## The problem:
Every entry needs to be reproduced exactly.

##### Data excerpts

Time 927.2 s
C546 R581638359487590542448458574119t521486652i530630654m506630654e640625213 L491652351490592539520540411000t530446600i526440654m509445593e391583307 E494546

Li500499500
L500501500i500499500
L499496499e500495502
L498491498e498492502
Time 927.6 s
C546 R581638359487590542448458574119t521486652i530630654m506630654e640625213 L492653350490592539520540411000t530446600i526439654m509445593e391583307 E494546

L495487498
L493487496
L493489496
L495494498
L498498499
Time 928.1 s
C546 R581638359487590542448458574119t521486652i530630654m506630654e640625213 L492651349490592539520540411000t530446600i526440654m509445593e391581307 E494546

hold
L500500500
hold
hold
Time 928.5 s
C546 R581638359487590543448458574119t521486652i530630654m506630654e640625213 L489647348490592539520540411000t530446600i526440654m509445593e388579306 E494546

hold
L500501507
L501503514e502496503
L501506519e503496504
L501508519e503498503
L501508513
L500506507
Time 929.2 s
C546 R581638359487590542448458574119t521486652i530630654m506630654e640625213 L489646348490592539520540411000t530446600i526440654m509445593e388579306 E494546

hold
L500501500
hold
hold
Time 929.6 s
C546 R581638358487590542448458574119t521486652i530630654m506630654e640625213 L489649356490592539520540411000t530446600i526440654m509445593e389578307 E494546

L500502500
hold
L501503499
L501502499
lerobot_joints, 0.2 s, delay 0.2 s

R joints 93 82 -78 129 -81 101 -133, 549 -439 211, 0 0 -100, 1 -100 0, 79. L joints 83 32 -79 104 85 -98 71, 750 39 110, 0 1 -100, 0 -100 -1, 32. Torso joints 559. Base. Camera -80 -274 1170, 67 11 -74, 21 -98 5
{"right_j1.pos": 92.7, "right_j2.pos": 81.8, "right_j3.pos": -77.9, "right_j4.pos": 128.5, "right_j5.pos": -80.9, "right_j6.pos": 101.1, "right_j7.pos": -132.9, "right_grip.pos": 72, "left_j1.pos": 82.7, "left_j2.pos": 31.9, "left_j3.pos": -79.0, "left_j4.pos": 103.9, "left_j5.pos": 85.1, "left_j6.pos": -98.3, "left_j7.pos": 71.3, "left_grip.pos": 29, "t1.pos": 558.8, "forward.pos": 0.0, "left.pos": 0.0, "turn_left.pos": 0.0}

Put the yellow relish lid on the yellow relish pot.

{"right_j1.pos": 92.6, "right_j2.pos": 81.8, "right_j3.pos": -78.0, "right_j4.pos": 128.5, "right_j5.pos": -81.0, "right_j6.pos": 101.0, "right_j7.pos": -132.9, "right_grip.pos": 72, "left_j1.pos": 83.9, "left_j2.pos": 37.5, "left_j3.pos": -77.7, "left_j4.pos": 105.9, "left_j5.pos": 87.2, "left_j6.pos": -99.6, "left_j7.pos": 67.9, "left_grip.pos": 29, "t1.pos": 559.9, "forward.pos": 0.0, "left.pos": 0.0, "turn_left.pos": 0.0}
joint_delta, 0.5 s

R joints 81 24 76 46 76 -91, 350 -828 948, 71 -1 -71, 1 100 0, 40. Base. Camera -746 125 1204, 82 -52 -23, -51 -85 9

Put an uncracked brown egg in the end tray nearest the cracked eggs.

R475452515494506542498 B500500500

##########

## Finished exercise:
Time 927.2 s
C546 R581638359487590542448458574119t521486652i530630654m506630654e640625213 L491652351490592539520540411000t530446600i526440654m509445593e391583307 E494546

Li500499500
L500501500i500499500
L499496499e500495502
L498491498e498492502
Time 927.6 s
C546 R581638359487590542448458574119t521486652i530630654m506630654e640625213 L492653350490592539520540411000t530446600i526439654m509445593e391583307 E494546

L495487498
L493487496
L493489496
L495494498
L498498499
Time 928.1 s
C546 R581638359487590542448458574119t521486652i530630654m506630654e640625213 L492651349490592539520540411000t530446600i526440654m509445593e391581307 E494546

hold
L500500500
hold
hold
Time 928.5 s
C546 R581638359487590543448458574119t521486652i530630654m506630654e640625213 L489647348490592539520540411000t530446600i526440654m509445593e388579306 E494546

hold
L500501507
L501503514e502496503
L501506519e503496504
L501508519e503498503
L501508513
L500506507
Time 929.2 s
C546 R581638359487590542448458574119t521486652i530630654m506630654e640625213 L489646348490592539520540411000t530446600i526440654m509445593e388579306 E494546

hold
L500501500
hold
hold
Time 929.6 s
C546 R581638358487590542448458574119t521486652i530630654m506630654e640625213 L489649356490592539520540411000t530446600i526440654m509445593e389578307 E494546

L500502500
hold
L501503499
L501502499
lerobot_joints, 0.2 s, delay 0.2 s

R joints 93 82 -78 129 -81 101 -133, 549 -439 211, 0 0 -100, 1 -100 0, 79. L joints 83 32 -79 104 85 -98 71, 750 39 110, 0 1 -100, 0 -100 -1, 32. Torso joints 559. Base. Camera -80 -274 1170, 67 11 -74, 21 -98 5
{"right_j1.pos": 92.7, "right_j2.pos": 81.8, "right_j3.pos": -77.9, "right_j4.pos": 128.5, "right_j5.pos": -80.9, "right_j6.pos": 101.1, "right_j7.pos": -132.9, "right_grip.pos": 72, "left_j1.pos": 82.7, "left_j2.pos": 31.9, "left_j3.pos": -79.0, "left_j4.pos": 103.9, "left_j5.pos": 85.1, "left_j6.pos": -98.3, "left_j7.pos": 71.3, "left_grip.pos": 29, "t1.pos": 558.8, "forward.pos": 0.0, "left.pos": 0.0, "turn_left.pos": 0.0}

Put the yellow relish lid on the yellow relish pot.

{"right_j1.pos": 92.6, "right_j2.pos": 81.8, "right_j3.pos": -78.0, "right_j4.pos": 128.5, "right_j5.pos": -81.0, "right_j6.pos": 101.0, "right_j7.pos": -132.9, "right_grip.pos": 72, "left_j1.pos": 83.9, "left_j2.pos": 37.5, "left_j3.pos": -77.7, "left_j4.pos": 105.9, "left_j5.pos": 87.2, "left_j6.pos": -99.6, "left_j7.pos": 67.9, "left_grip.pos": 29, "t1.pos": 559.9, "forward.pos": 0.0, "left.pos": 0.0, "turn_left.pos": 0.0}
joint_delta, 0.5 s

R joints 81 24 76 46 76 -91, 350 -828 948, 71 -1 -71, 1 100 0, 40. Base. Camera -746 125 1204, 82 -52 -23, -51 -85 9

Put an uncracked brown egg in the end tray nearest the cracked eggs.

R475452515494506542498 B500500500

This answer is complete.